Дворец стоял на кругу ровной площадки. Впереди шло Петербургское шоссе. По кругу, прислоненные к большим серебристым тополям, стояли длинные скамьи, выкрашенные в яркий зеленый цвет. На одну из них мы сели. Все были голодны и занялись едой.
К нам подошел разносчик, снял с головы лоток, поставил рядом на скамейку и пропел: «Пельсины хорошие!»
Антон Павлович спросил:
– Сколько, молодец, за все возьмешь?
Разносчик сосчитал апельсины.
– Два сорок.
– Ну, ладно, я дам тебе три рубля, только посиди часок тут. Я поторгую. Я раньше торговал, лавочником был. Тоже хочется не забыть это дело.
Разносчик посмотрел хитро:
– Ваше дело, пожалуйте.
Он взял трехрублевую бумажку, положил в большой кошель, который спрятал за голенище сапога, сел рядом и добавил:
– Чего выдумают!
Подошли две женщины с серьезными скромными лицами и с ними старик в военной фуражке.

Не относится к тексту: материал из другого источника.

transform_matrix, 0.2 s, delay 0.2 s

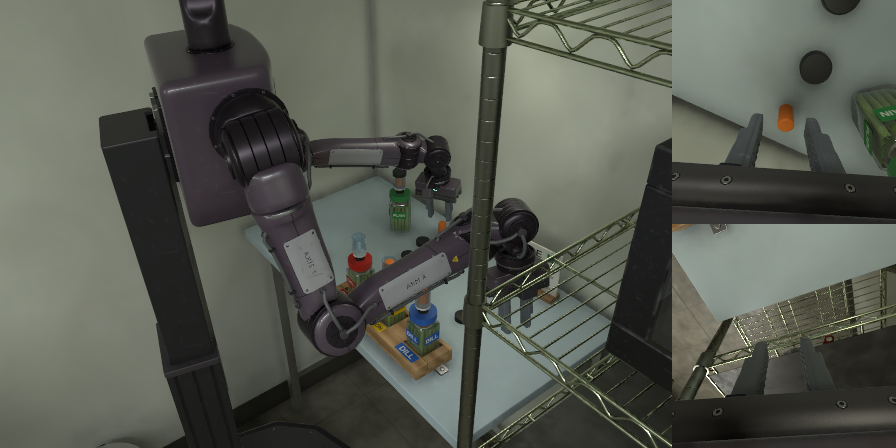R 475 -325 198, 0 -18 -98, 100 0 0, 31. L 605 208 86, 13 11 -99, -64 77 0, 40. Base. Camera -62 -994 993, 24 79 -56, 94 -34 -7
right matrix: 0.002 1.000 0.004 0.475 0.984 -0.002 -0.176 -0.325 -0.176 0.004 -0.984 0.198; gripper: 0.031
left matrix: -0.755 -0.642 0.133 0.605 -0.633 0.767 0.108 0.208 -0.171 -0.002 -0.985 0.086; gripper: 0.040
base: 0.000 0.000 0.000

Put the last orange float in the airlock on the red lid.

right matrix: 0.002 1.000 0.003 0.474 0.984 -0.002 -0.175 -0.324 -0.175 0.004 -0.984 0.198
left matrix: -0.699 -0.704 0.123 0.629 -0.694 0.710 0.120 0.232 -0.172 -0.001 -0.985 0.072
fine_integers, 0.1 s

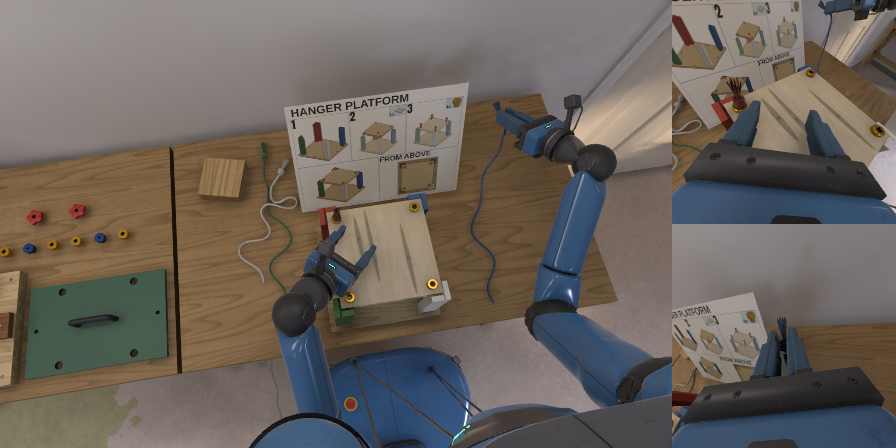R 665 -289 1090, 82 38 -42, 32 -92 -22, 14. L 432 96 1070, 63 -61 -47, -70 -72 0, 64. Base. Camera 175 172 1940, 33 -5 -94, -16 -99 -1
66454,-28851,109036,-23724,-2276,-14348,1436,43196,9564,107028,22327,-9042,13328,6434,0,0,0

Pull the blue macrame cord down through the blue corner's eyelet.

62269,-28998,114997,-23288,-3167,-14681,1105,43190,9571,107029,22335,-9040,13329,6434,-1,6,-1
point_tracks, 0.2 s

Он взял апельсин в руки и спросил почем.
– Десять копеек, – ответил Чехов.
Старик посмотрел на разносчика и на Чехова:
– Кто торгует-то?
– Я-с, все равно-с, – сказал Чехов. – Мы сродни-с.
– Пятнадцать копеек пара. Хотите? – сухо предложил старик.
– Пожалуйте-с, – согласился Антон Павлович.
– Ну и торговля! – сказал разносчик. – Этак всякий торговать может.
Подошел какой-то франт изнуренного вида. На руках его были светлые лайковые перчатки. Спросил, почем апельсины.
– Если один, то десять копеек. Если десяток, то рубль пятьдесят.
– То есть, как же это? – недоумевал франт, – считать не выучились еще?